Якушкин в испуге отшатнулся, когда женщина с криком — черт вас всех побери! — словно бы замахнулась на него пистолетом. В действительности так она всего лишь выразила бессилие своего негодования, а затем, к облегчению журналиста, спрятала свое оружие и даже отошла в сторонку. И тут Архипов обрушил на Якушкина целые потоки красноречия.
Он говорил о том, как несправедливо обошлась судьба с ним и Бурцевым, рассказал, во что превратили Бурцева в лагере и как он, Архипов, желая защитить друга от жестокости сумасшедшего инвалида Дурнева, обагрил свои руки кровью. Да, он убийца, а Бурцев… Бурцев ничтожество, почти опущенный человек! И все же, если в жизни существуют не только насилие и страдание, но и дружба, искренность, справедливость, то вот они, в неотступном ощущении, что связь с Бурцевым не прервана вынужденной разлукой. Архипов склонился к Якушкину, чтобы не слышала Инга, и жарко и в то же время с особой доверительностью шепнул:
— С этим Бурцевым у меня связано что-то такое, чего у меня нет даже с женой…

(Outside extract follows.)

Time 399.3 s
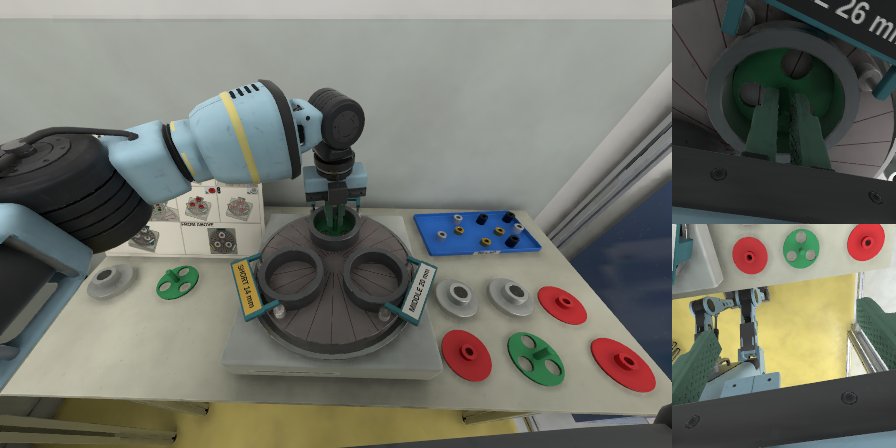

— А-а… понимаю, понимаю… — живо откликнулся Якушкин.
Но он не понимал. Да и что толку вникать в историю двух неудачников, сломленных жуткими лагерными законами? Сентиментальным человеком ему выступать до сих пор не приходилось, и нет надобности, чтобы это случилось теперь.
Архипов обрадовался; воспрянувши духом, он и заговорил вдруг с некоторой выспренностью, как человек, вырванный среди ночи из вязи поэтических сновидений и не сознающий яви:
— Понимаете? А жена, она у меня, сами видите, истеричка, опасная истеричка, и кто же заслонит меня от нее, если не Бурцев? Поэтому Бурцев светел. Он только кажется понурым и покорившимся злой судьбе, а на самом деле у него под пеплом не то чтобы алмаз, это было бы уже слишком, но что живое и доброе сердце, так это точно. А значит, помогите ему бежать! Иначе его сгноят в том лагере!

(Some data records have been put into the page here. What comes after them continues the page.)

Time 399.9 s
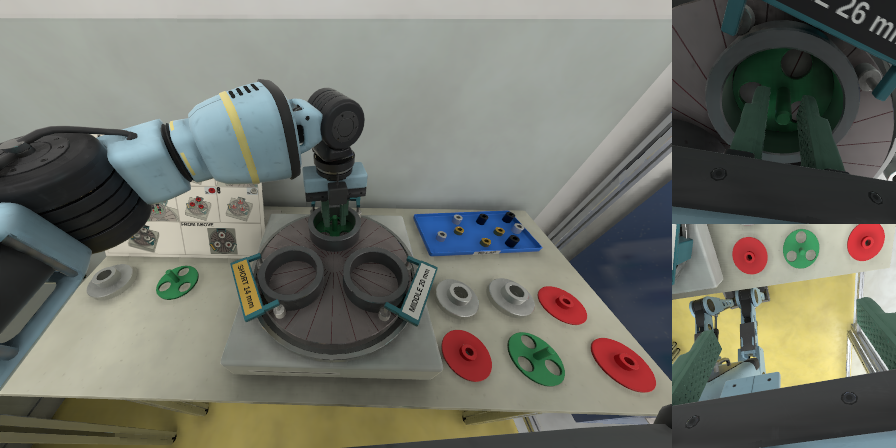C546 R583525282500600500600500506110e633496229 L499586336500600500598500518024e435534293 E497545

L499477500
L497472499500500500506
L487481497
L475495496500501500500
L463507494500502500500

— Но как я могу это сделать? — снова не удержался от улыбки Якушкин.
— Я же смог, сбежал. Это оказалось не так уж сложно…

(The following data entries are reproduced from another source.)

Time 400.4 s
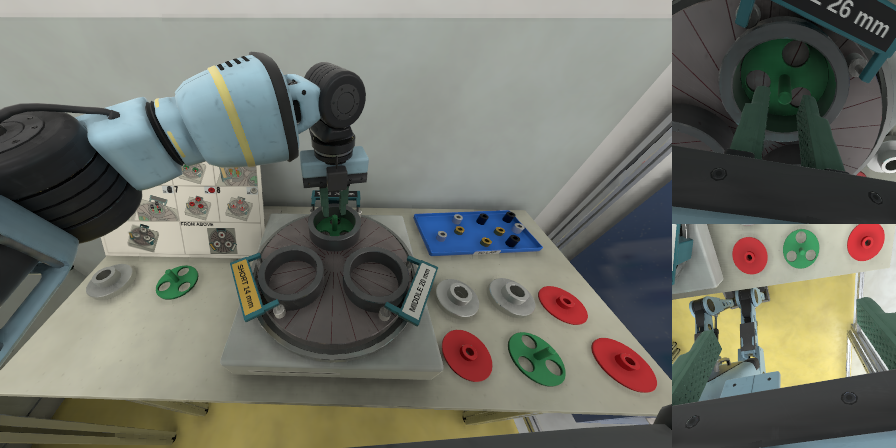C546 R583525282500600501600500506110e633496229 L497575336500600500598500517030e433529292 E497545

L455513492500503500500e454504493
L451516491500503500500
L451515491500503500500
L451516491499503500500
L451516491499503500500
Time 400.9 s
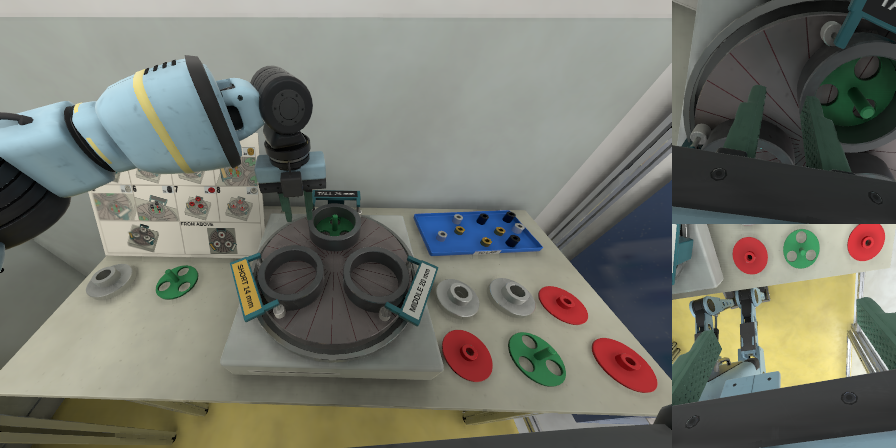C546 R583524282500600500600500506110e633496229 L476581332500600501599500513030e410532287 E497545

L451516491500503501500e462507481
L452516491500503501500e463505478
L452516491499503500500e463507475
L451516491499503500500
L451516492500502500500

— Ну, пусть и он попробует… — неопределенно высказался журналист.
— Но вы поможете ему?
— Вы в самом деле не понимаете? Я не имею права вмешиваться в подобные дела. Разве это трудно понять?
— Но здесь совсем другое! — горячо заверил собеседника Архипов. — Он погибнет, если вы не поможете ему.
— Но почему именно я?
— А кто же? Я вам верю! Видите, я не убегаю от вас, не прячусь, а ведь меня ищут, и, если найдут, могут пристрелить на месте. Сейчас попы в цене, так за то и пристрелят, как собаку, что я будто бы виновен в гибели священника. А я не виновен, он сам дурака свалял, не прыгнул… Еще припаяют, что я словно бы и самого Христа распял, с них станется. Это как с курицей, я просто покушать решил, полакомиться, а крючкотворы целое дело раздули, натуральный эпос, и упекли меня…
Смекнув, что ему не отделаться от этого сумасшедшего, пока он не даст более или менее правдоподобное обещание помочь его другу, Якушкин пробормотал:
— Ну, хорошо… допустим, я сделаю все, что в моих силах… Можно, кстати, заметку в газете поместить…
— Я достану оружие, а вы передадите его Бурцеву…
— Это очень опасно, — поспешно перебил Якушкин, — я вовсе не хочу поплатиться головой… Видите ли, с моей стороны было бы весьма неосмотрительно…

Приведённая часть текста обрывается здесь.